Reproducibility and Traceability

A note about how bbr.bayes enables reproducible and traceable research.

bbr
model management

Reproducibility

We consider modeling results to be reproducible if (when running a model repeatedly with the same data, software, and hardware) we obtain the same results. Modeling Markov Chain Monte Carlo (MCMC) methods is inherently stochastic, and precise reproducibility is difficult. However, the Stan developers have built a system that enables reproducible research under certain conditions Stan reproducibility. bbr.bayes facilitates specifying the model in a reproducible way.

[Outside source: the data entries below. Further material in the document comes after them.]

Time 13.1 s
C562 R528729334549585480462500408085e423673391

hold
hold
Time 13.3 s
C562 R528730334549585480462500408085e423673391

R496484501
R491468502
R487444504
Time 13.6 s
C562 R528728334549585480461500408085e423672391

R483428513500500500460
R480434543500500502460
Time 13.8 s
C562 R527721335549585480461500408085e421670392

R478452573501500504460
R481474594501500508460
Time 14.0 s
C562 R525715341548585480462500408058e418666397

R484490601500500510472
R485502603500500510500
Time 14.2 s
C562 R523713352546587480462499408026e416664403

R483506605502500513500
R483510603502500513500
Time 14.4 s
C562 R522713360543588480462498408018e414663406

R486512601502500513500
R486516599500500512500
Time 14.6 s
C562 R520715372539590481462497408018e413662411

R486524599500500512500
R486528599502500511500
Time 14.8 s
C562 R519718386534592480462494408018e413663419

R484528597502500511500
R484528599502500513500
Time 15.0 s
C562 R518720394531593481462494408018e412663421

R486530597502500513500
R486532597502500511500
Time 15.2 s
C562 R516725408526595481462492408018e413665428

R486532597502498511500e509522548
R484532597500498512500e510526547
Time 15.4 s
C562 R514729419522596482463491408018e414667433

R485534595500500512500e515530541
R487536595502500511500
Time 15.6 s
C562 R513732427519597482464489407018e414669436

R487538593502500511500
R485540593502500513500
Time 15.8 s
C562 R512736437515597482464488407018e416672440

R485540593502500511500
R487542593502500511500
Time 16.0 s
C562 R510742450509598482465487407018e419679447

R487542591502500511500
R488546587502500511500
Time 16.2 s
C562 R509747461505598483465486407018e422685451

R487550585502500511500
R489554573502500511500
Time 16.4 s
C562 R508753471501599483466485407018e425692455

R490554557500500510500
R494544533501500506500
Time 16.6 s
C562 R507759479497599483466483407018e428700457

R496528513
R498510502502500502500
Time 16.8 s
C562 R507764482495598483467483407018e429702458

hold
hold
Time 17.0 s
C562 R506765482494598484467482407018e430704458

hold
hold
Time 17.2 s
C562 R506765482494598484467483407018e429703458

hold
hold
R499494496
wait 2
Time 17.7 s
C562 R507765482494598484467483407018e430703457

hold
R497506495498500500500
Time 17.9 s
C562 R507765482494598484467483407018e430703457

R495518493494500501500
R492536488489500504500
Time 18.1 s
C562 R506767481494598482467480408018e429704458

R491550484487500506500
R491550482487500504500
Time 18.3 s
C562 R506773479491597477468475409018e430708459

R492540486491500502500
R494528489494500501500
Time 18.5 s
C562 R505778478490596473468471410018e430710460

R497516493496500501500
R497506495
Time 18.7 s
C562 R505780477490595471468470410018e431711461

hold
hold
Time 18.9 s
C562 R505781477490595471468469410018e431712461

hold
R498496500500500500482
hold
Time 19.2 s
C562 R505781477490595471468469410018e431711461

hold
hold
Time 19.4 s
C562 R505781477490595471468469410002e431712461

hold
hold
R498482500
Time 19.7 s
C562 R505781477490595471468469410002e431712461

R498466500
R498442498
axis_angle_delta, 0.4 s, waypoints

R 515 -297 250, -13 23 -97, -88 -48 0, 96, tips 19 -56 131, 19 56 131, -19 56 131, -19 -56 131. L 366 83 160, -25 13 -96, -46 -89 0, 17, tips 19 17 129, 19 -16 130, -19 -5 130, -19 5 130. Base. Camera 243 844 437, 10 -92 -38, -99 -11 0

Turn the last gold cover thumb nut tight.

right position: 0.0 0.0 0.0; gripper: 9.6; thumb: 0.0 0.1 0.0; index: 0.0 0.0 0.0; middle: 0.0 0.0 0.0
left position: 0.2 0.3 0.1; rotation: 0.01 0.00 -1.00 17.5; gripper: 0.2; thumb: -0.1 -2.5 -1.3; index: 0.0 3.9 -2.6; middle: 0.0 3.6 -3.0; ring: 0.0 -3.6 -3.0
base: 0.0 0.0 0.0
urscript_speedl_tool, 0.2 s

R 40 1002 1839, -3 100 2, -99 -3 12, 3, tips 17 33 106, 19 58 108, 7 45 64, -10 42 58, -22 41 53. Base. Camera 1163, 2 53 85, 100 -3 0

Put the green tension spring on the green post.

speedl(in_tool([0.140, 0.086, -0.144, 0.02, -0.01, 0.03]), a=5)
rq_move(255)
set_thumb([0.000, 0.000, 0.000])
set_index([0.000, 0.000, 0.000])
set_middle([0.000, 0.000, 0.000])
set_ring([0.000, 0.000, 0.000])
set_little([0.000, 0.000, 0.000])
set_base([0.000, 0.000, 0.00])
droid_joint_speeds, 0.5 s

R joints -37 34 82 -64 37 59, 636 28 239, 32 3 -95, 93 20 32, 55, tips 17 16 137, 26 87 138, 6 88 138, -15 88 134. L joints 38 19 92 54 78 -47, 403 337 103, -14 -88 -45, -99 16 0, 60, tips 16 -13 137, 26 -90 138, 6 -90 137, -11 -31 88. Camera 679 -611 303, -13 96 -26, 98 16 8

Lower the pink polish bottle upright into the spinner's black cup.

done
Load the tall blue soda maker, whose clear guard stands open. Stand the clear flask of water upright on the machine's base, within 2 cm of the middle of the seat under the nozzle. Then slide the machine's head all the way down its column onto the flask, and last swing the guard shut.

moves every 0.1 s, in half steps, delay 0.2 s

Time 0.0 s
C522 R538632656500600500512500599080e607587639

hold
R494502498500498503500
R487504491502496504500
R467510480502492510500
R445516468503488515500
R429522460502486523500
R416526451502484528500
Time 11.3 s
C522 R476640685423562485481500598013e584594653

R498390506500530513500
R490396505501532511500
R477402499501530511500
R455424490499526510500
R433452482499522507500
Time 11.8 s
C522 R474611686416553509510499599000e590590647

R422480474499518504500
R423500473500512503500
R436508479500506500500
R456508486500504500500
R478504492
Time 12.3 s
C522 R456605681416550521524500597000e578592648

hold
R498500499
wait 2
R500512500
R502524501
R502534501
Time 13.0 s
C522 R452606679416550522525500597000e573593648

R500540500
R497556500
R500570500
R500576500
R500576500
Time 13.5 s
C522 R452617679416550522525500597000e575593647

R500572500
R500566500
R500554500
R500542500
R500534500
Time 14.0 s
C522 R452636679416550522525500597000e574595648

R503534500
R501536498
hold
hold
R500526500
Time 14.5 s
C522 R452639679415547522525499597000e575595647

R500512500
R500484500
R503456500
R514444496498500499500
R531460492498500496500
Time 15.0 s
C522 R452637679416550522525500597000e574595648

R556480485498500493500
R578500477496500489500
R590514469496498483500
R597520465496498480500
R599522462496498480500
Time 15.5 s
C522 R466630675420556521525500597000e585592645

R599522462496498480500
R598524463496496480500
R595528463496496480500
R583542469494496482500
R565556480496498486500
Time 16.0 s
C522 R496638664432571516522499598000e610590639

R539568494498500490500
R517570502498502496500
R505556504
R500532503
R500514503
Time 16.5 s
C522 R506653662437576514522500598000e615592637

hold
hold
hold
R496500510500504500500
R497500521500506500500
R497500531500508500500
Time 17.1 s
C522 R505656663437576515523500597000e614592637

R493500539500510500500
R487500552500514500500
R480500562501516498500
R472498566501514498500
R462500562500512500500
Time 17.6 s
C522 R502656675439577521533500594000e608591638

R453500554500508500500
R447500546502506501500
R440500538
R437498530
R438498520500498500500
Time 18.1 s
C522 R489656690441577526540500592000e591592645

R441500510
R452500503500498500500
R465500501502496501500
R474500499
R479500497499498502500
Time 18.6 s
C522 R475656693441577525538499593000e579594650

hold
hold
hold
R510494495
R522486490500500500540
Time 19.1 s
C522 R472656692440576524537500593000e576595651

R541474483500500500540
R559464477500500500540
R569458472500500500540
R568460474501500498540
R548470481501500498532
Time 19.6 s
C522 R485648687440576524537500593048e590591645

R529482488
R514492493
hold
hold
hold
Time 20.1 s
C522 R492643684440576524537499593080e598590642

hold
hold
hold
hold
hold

Aspects beyond the model specification (e.g., R package versions and hardware environment) are also important to control and track for reproducibility purposes, but these are considered outside the scope of bbr.bayes. There are many possible approaches to this. At Metrum Research Group (MetrumRG), we use our Metworx platform as our validated and stable, high-performance computing environment as well as MPN and pkgr for managing R packages.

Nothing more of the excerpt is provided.